Looking for solution to keep LTM HA pairs syncronized across 2 data centers.

Dual data centre synchronisation is an operational support role. There are no tools for this. The closest you will get is writing tmsh scripts to build the virtuals, pools and servers then maintaining that script for each site. In theory you could write one script and substitute the relevant information. However there is no guarantee this wont disrupt existing operations. It becomes messy very quickly. This is a short example to change pools but its not very clean. The moment something does not match exactly it falls down like a house of cards.

for dc in d1 d2 d3 d4; do
  for vip in 1.1.1.1 2.2.2.2 3.3.3.3 4.4.4.4; do
    echo "modify /ltm virtual $vip pool newpool" >> run$dc
  done
done

for dc in d1 d2 d3 d4; do
  scp run$dc root@f5$dc:/root
  ssh root@f5$dc "tmsh < run$dc"
done

Another option could be custom iControl scripts to pull/compare/push config elements from data center A to data center B. Unfortunately, along with Kevin's response, there is no F5 tool for this, and any solution could become messy quickly if proper precaution and checks are not implemented with the solution

Hey Ken, an interesting conundrum that seems to come up every now and then. Unfortunately I'm not sure what the options are with Sync Only. Some food for thought regardless (hopefully someone might know more about Sync Only);

• You could of course use manual processes but we all know how reliable they are.

   

• You could use iControl and try and automate things somewhat, or at least make the duplication easier, especially if you 'script' the changes using REST 'commands'.

   

Thanks all for the feedback, I was afraid that this is what I would learn. I have been considering trying to write something to compare the bigip.conf files on a regular basis and possibly create a text file I could use with tmsh merge or something to update the other data center, but I'm not sure how tmsh merge treats an update to an existing stanza rather than just merging in a new stanza. I may also take a look at iControl, don't have much experience with that to date. If I come up with something useful will share it.

Come to think of it, validating configs between data centres is an ideal job for diff.

You could pull the F5 config file bigip.conf from each host as this contains only the non-box specific information such as virtual's, pools, nodes. Then use diff to list differences. If the backend should be the same then the only differences you should find are the virtual IP addresses which then you could easily ignore. Any other differences you find could then be immediately flagged as an issue.

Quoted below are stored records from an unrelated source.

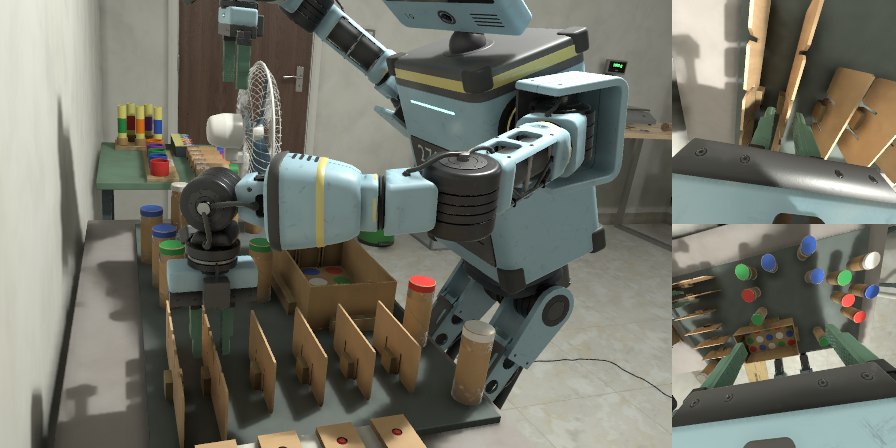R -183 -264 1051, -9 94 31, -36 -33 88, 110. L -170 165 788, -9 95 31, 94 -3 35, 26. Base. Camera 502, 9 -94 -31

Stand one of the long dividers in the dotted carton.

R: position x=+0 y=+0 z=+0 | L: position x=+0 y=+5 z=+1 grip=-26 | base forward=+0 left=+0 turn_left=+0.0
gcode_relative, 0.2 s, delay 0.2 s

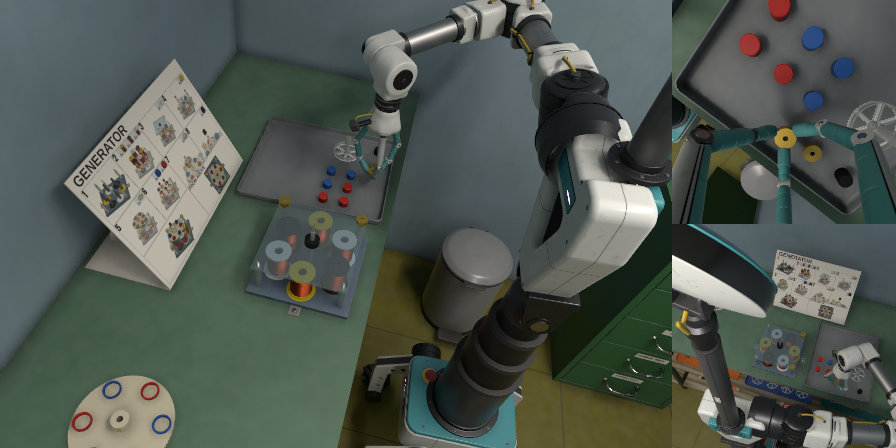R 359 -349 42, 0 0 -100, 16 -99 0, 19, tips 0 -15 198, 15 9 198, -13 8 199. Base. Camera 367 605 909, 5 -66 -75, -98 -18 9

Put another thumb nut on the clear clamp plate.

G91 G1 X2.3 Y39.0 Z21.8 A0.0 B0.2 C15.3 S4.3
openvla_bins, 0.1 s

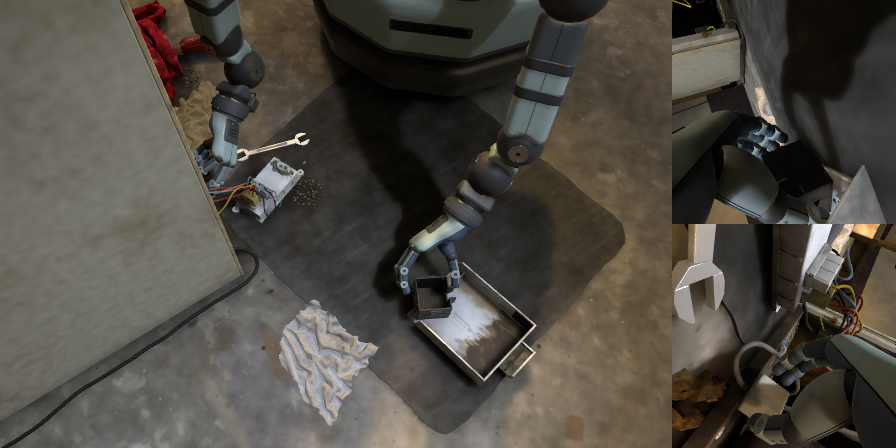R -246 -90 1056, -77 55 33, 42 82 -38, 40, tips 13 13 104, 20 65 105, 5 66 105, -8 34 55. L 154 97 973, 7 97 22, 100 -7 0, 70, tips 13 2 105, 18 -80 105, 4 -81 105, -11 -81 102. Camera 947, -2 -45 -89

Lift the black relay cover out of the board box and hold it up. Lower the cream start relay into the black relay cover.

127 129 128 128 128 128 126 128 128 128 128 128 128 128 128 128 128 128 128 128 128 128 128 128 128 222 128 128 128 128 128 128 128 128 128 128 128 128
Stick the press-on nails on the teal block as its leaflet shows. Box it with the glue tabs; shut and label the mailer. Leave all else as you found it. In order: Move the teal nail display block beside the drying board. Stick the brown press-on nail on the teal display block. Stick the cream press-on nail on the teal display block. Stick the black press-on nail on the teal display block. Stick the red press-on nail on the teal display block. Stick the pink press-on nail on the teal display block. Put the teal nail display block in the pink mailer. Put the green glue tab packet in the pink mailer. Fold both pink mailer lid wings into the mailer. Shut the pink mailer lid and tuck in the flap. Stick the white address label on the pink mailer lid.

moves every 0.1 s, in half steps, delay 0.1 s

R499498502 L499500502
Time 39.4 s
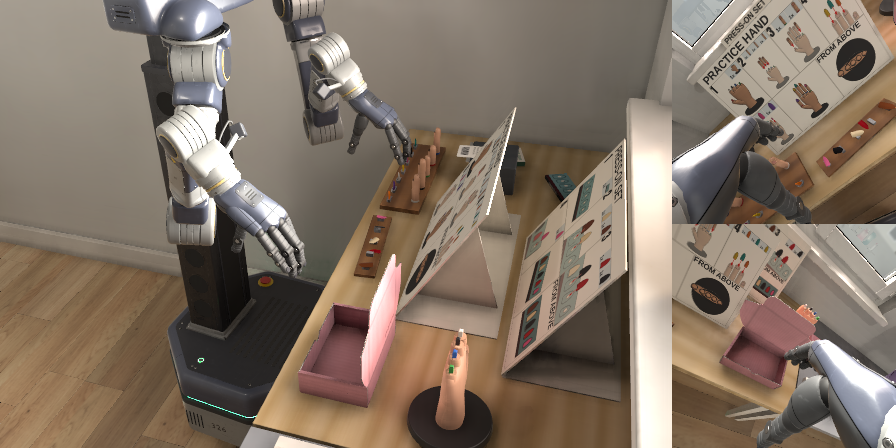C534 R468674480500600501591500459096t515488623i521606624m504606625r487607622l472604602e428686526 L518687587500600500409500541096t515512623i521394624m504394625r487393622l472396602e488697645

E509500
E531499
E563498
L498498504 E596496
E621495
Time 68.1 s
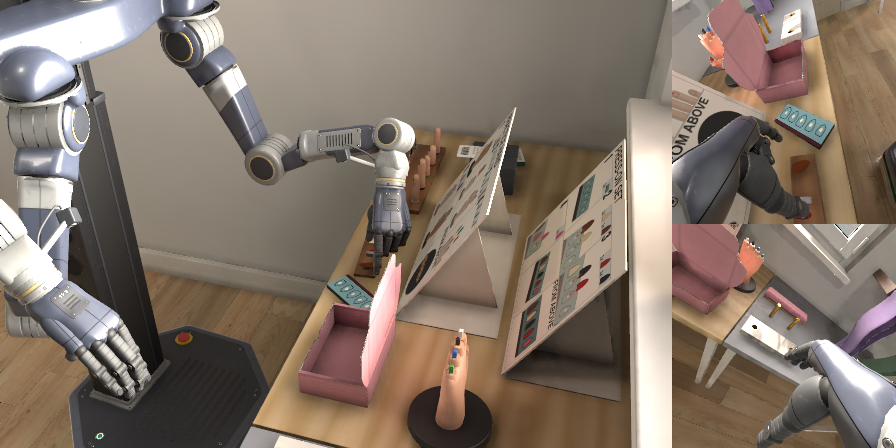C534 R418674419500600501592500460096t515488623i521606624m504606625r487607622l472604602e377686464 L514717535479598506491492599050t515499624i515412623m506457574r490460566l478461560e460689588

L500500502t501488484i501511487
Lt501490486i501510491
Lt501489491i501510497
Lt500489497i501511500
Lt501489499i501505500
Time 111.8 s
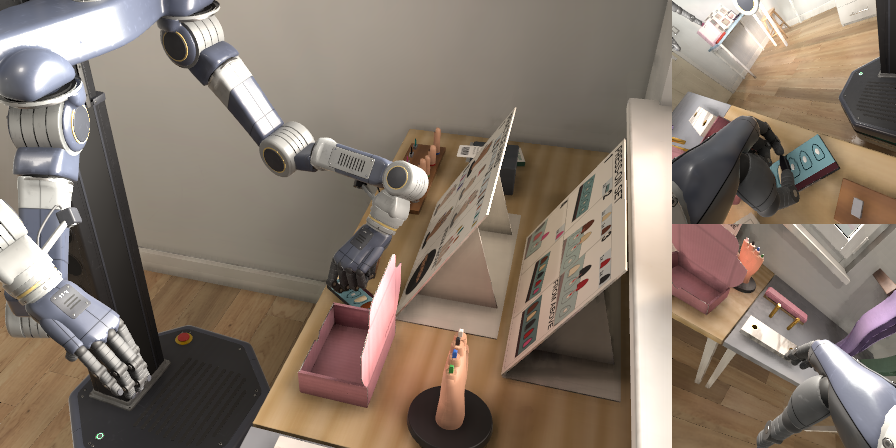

Given we can verify our config this way you can then push config to multiple data center's using iControl. Then as part of your post change verification if there is anything other than the virtual configuration different between DC's you can immediately rollback the change.

Of course this kind of system requires extensive testing, is usually written in-house using python or other iControl supported languages. It's just not a simple task as you need to understand the implications of changing objects on a live production F5 which usually houses many hundreds of applications, not just the one you are making a change for.

Isn't the F5 Enterprise manager capable of performing this replication ? I haven't used one in real-time, but have read.

I see EM have got a virtual edition, worth a try.

Bumping this topic to see if there has been any new solution. It is clear that the need is there. I have the same situation. I have two data centers. I would like to have the same configuration at both data centers with Big-IP DNS (GSLB) in front of it. When a pool changes it should change at both data centers. The difference would be that the virtual server addresses would be different between the two.. but health checks, pools, pool members, iRules, data tables and on and on need to be the same.

I currently have processes for DR to 'clone' the configuration over to offline instances, but management is asking for an active / active setup with traffic balanced across both data centers to exactly the same virtual server configurations.

Thank you!

I don't know what the functionality of the F5 Ansible module(s) is these days but this seems like a scenario where a tool like Ansible would be very useful. Of course, it won't help you with transferring the current configuration but if you deployed all further changes with Ansible (if support for everything you need exists) then there would be no need for synchronisation between devices, you would have full confidence the same change has been deployed on all devices.

Differences with IPs etc. are easily handled with variables.